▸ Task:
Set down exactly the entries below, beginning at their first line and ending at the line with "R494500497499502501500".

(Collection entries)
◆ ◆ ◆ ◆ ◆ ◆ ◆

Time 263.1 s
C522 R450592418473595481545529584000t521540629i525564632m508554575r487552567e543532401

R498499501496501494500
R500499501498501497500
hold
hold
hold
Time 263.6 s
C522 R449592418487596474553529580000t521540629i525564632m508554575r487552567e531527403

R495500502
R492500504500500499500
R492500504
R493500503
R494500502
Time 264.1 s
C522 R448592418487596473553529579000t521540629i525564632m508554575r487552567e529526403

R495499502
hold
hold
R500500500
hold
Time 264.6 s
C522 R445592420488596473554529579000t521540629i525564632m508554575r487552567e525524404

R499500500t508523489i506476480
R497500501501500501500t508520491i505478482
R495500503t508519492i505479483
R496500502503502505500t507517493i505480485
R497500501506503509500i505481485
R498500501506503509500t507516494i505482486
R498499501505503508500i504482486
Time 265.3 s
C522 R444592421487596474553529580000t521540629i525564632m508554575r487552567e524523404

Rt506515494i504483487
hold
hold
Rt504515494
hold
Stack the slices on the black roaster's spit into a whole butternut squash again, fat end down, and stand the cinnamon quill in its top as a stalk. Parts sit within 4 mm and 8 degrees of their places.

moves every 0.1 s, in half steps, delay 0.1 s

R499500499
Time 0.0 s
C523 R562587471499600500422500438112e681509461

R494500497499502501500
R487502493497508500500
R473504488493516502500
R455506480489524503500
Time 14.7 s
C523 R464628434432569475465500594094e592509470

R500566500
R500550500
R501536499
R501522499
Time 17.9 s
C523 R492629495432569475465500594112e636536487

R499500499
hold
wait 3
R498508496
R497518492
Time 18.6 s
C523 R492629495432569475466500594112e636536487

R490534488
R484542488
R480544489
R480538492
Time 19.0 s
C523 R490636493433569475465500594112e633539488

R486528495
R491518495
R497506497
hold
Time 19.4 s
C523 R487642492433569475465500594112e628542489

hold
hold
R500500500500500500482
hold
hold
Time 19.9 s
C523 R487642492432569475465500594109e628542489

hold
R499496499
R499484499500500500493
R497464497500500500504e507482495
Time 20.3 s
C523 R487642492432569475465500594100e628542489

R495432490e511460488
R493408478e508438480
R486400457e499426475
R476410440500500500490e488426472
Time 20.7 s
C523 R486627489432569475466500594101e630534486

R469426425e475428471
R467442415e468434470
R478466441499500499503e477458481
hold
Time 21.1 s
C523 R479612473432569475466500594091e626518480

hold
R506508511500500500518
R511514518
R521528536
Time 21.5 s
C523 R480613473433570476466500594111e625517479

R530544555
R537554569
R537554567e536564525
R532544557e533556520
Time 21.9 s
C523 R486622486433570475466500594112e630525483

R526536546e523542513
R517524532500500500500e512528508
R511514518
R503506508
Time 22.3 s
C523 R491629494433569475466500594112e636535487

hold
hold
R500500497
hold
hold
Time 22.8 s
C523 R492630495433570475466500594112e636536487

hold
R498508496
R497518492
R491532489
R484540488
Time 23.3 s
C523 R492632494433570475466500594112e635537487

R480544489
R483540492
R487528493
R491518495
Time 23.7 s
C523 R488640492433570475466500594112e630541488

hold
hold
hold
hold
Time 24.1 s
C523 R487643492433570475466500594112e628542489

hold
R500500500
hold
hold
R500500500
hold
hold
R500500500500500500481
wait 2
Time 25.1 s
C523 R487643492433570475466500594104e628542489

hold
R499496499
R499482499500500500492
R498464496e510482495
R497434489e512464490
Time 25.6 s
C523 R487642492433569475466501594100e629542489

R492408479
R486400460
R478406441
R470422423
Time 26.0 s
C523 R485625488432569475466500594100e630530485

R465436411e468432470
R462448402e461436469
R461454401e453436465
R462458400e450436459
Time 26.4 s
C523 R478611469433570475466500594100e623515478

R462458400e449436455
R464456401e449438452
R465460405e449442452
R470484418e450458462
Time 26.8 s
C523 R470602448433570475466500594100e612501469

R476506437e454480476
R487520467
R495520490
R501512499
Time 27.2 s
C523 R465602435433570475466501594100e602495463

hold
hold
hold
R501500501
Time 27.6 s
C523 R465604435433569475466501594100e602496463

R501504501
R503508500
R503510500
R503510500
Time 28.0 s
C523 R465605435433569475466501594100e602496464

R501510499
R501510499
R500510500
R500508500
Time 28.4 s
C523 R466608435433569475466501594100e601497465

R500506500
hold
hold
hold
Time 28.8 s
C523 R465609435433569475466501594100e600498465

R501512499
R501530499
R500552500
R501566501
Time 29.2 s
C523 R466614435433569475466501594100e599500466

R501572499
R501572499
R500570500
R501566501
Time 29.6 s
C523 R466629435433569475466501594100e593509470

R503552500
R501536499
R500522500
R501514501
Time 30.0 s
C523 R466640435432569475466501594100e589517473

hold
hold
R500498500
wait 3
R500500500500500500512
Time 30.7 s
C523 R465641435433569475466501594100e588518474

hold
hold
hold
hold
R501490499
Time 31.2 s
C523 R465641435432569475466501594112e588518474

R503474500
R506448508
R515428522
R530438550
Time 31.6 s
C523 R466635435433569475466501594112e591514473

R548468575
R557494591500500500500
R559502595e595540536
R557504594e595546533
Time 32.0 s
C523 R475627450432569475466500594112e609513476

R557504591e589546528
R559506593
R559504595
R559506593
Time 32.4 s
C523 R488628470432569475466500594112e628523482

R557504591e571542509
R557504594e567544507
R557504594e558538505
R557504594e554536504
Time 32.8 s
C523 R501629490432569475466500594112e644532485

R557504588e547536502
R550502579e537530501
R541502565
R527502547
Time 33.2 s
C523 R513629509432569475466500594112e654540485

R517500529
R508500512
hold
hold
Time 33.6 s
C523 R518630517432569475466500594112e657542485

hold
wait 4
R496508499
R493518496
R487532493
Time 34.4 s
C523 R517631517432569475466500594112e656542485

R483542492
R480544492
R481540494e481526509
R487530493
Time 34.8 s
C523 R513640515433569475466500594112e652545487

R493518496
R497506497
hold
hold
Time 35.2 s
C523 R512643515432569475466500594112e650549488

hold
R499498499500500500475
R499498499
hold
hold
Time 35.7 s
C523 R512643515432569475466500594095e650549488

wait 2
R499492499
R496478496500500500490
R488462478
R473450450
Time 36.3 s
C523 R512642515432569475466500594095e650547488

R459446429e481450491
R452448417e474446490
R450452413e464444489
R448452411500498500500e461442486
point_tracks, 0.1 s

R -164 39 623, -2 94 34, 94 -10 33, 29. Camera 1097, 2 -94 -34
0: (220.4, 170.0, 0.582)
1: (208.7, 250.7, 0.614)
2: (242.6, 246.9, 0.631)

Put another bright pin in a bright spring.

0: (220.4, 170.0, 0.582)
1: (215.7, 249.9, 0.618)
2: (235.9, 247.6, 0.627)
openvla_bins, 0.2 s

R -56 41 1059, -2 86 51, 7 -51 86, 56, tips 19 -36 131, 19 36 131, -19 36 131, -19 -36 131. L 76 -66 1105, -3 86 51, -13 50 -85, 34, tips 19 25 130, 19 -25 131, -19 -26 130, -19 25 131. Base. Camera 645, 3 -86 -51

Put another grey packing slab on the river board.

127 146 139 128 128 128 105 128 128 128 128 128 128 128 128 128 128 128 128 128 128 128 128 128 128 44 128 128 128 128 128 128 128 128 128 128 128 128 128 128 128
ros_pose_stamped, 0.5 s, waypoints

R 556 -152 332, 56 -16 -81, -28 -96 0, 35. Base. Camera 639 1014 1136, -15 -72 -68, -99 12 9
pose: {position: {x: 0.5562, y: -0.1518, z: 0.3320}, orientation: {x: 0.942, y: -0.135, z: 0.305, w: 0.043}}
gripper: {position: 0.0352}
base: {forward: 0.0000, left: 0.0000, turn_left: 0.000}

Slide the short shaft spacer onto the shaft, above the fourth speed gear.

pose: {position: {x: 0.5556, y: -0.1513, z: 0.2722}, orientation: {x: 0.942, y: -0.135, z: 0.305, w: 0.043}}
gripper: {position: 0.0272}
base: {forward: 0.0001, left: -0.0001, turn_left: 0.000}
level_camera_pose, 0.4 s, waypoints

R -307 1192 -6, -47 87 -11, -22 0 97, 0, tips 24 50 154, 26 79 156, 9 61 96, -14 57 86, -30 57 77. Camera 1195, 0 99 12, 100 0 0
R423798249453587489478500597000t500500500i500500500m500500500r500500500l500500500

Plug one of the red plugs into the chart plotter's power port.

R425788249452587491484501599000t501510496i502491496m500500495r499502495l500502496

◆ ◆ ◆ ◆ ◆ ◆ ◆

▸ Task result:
Time 263.1 s
C522 R450592418473595481545529584000t521540629i525564632m508554575r487552567e543532401

R498499501496501494500
R500499501498501497500
hold
hold
hold
Time 263.6 s
C522 R449592418487596474553529580000t521540629i525564632m508554575r487552567e531527403

R495500502
R492500504500500499500
R492500504
R493500503
R494500502
Time 264.1 s
C522 R448592418487596473553529579000t521540629i525564632m508554575r487552567e529526403

R495499502
hold
hold
R500500500
hold
Time 264.6 s
C522 R445592420488596473554529579000t521540629i525564632m508554575r487552567e525524404

R499500500t508523489i506476480
R497500501501500501500t508520491i505478482
R495500503t508519492i505479483
R496500502503502505500t507517493i505480485
R497500501506503509500i505481485
R498500501506503509500t507516494i505482486
R498499501505503508500i504482486
Time 265.3 s
C522 R444592421487596474553529580000t521540629i525564632m508554575r487552567e524523404

Rt506515494i504483487
hold
hold
Rt504515494
hold
Stack the slices on the black roaster's spit into a whole butternut squash again, fat end down, and stand the cinnamon quill in its top as a stalk. Parts sit within 4 mm and 8 degrees of their places.

moves every 0.1 s, in half steps, delay 0.1 s

R499500499
Time 0.0 s
C523 R562587471499600500422500438112e681509461

R494500497499502501500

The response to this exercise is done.